Description
Problem 1 [10 points]
Background : Consider the attached dataset assign1_WineData.csv, which has 12 variables:
“FixedAcidity” “VolatileAcidity” “CitricAcid” “ResidualSugar”
“Chlorides” “FreeSulphurDioxide” “TotalSulphurDioxide” “Density”
“pH” “Sulphates” “Alcohol” “Quality”
The target is to fit an optimal linear regression model to predict the “Quality” of the wine.
Task : Import the dataset, perform exploratory data analysis on the variables, and construct
the best model, in your opinion, to predict the response variable, that is, the “Quality” of the
wine, in case of the given dataset assign1_WineData.csv.
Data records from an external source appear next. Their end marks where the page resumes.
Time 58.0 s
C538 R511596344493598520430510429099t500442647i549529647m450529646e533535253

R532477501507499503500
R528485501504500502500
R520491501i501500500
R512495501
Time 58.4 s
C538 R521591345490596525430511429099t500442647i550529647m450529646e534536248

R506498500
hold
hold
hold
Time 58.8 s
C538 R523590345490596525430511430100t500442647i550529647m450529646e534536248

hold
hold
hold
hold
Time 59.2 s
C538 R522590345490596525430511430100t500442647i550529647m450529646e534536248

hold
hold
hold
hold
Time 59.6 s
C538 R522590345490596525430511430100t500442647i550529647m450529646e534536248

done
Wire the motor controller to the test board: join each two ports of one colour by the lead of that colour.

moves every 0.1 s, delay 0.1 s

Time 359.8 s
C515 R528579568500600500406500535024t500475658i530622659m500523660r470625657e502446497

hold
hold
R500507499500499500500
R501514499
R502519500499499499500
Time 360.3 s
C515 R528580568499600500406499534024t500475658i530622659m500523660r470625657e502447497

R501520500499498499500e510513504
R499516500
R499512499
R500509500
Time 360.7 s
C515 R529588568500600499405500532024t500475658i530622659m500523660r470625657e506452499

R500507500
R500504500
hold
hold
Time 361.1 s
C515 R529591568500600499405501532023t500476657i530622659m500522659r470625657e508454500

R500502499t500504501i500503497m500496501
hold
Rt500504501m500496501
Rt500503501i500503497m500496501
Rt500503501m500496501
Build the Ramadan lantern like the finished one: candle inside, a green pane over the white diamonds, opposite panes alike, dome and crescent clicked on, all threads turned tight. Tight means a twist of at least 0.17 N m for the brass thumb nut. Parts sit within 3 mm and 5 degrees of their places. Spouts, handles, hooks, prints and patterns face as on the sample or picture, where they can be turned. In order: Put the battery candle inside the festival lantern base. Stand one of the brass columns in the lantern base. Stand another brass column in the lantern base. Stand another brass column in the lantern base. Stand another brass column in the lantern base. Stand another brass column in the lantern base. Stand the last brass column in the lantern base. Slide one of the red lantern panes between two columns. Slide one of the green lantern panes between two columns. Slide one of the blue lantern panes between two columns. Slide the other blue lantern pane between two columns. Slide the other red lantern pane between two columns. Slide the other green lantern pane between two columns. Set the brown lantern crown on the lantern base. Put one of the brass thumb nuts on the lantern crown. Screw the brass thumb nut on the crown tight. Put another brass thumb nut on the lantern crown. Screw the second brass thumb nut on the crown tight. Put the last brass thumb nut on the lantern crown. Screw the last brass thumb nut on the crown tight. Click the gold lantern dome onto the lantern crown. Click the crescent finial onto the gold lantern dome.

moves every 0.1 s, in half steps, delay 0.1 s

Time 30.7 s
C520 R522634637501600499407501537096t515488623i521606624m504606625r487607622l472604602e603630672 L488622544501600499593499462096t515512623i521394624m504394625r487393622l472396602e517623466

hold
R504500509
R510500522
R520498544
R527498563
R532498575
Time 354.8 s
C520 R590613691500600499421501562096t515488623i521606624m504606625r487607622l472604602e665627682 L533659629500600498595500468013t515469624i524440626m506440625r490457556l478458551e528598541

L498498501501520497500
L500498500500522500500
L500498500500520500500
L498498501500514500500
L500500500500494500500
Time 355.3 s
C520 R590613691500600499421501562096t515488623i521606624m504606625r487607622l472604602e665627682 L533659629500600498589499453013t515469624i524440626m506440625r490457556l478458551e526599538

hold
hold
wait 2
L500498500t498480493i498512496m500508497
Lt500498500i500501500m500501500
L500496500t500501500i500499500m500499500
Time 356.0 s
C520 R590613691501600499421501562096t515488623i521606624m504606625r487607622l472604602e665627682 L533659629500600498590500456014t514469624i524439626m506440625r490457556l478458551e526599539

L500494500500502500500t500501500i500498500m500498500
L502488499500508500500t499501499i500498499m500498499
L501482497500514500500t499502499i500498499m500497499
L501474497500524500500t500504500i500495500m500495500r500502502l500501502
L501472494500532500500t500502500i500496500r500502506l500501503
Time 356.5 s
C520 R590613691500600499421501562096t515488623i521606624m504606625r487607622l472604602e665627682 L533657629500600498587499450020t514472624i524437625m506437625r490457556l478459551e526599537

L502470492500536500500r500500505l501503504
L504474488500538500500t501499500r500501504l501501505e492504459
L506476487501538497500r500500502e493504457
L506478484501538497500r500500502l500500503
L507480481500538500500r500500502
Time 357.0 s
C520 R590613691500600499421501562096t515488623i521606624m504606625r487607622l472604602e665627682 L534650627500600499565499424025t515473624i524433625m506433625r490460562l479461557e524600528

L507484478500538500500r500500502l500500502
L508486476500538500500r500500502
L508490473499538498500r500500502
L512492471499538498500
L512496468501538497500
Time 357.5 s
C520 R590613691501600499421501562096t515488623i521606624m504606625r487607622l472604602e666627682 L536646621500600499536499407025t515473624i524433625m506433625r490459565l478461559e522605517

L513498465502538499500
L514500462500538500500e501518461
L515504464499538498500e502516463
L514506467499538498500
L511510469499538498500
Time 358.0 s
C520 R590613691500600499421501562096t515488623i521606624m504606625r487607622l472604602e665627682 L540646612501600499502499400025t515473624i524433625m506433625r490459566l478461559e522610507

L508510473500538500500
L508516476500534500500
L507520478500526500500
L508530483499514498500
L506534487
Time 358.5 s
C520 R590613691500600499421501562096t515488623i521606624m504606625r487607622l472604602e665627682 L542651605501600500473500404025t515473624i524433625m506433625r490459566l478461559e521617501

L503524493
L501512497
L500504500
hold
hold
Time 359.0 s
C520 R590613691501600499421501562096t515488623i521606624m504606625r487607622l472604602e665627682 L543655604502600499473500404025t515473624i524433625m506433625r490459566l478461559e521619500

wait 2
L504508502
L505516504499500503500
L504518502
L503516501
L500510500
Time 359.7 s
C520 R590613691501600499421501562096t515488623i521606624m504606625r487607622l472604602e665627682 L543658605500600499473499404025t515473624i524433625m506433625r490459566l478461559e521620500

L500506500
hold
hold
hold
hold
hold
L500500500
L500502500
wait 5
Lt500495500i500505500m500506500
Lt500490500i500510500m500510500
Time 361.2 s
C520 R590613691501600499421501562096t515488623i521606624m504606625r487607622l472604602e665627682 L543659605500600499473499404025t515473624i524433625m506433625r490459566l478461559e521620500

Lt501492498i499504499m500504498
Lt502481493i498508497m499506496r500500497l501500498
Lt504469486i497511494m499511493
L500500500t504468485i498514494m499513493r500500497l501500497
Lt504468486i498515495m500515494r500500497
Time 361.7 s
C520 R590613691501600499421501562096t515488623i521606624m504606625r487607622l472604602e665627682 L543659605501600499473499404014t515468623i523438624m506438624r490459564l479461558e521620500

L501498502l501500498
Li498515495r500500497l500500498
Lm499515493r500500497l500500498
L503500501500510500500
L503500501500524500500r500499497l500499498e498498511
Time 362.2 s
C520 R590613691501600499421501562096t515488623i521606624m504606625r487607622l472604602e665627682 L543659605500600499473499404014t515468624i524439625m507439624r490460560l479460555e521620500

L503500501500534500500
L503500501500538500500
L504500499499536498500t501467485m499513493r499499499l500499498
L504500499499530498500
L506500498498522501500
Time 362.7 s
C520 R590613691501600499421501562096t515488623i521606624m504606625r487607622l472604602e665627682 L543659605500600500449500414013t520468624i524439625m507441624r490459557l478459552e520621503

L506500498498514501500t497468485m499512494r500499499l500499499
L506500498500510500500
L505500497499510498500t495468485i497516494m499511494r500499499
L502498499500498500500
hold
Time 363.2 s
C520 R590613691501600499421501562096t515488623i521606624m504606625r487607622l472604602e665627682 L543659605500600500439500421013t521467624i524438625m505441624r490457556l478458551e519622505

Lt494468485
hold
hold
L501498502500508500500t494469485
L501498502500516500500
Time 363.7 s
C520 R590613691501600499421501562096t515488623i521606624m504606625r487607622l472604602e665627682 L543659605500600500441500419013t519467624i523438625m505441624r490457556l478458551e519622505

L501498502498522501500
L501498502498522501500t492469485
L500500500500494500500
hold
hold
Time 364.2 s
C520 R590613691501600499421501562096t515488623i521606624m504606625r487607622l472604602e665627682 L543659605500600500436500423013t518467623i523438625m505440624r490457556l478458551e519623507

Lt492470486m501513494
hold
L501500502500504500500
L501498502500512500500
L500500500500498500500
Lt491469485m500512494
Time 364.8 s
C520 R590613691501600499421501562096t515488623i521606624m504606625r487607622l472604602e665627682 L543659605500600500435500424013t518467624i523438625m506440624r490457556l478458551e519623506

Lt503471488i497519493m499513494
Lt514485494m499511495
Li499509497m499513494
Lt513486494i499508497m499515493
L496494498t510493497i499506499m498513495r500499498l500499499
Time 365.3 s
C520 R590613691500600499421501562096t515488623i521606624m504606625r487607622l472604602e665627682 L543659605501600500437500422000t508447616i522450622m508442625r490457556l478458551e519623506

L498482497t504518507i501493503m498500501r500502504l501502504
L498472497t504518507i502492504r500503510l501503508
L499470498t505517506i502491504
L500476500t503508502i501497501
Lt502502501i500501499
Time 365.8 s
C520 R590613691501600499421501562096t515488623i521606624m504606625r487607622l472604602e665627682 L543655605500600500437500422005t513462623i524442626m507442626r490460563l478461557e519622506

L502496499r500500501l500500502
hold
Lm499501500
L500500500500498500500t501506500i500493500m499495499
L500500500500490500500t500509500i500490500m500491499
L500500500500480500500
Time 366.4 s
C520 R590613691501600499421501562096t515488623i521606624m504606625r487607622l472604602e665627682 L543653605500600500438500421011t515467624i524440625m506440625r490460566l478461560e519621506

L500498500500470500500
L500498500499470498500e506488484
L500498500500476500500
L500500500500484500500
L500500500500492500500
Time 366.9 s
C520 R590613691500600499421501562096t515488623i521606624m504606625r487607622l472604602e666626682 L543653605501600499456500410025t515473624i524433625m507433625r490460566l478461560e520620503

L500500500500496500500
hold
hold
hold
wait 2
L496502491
Briefly comment (within the code)
on your observations and on the choices you make in the process of building the best model.
Problem 2 [10 points]
Background : Consider the attached dataset assign1_CarData.csv, which has 6 variables:
“cylinders” “displacement” “horsepower” “weight” “acceleration” “mpg”
The target is to fit an optimal linear regression model to predict fuel efficiency “mpg” of the car.
Task : Import the dataset, perform exploratory data analysis on the variables, and construct
the best model, in your opinion, to predict the response variable, that is, the “mpg” of the car,
in case of the given dataset assign1_CarData.csv. Briefly comment (within the code) on your
observations and on the choices you make in the process of building the best model.
This is an individual assignment. Properly acknowledge every source of information that you
refer to, including discussions with your fellow students, if any. Verbatim copy from any source
is strongly discouraged, and plagiarism will be heavily penalized. It is strongly recommended that
you write the codes completely on your own. Feel free to write the codes in Python if you want.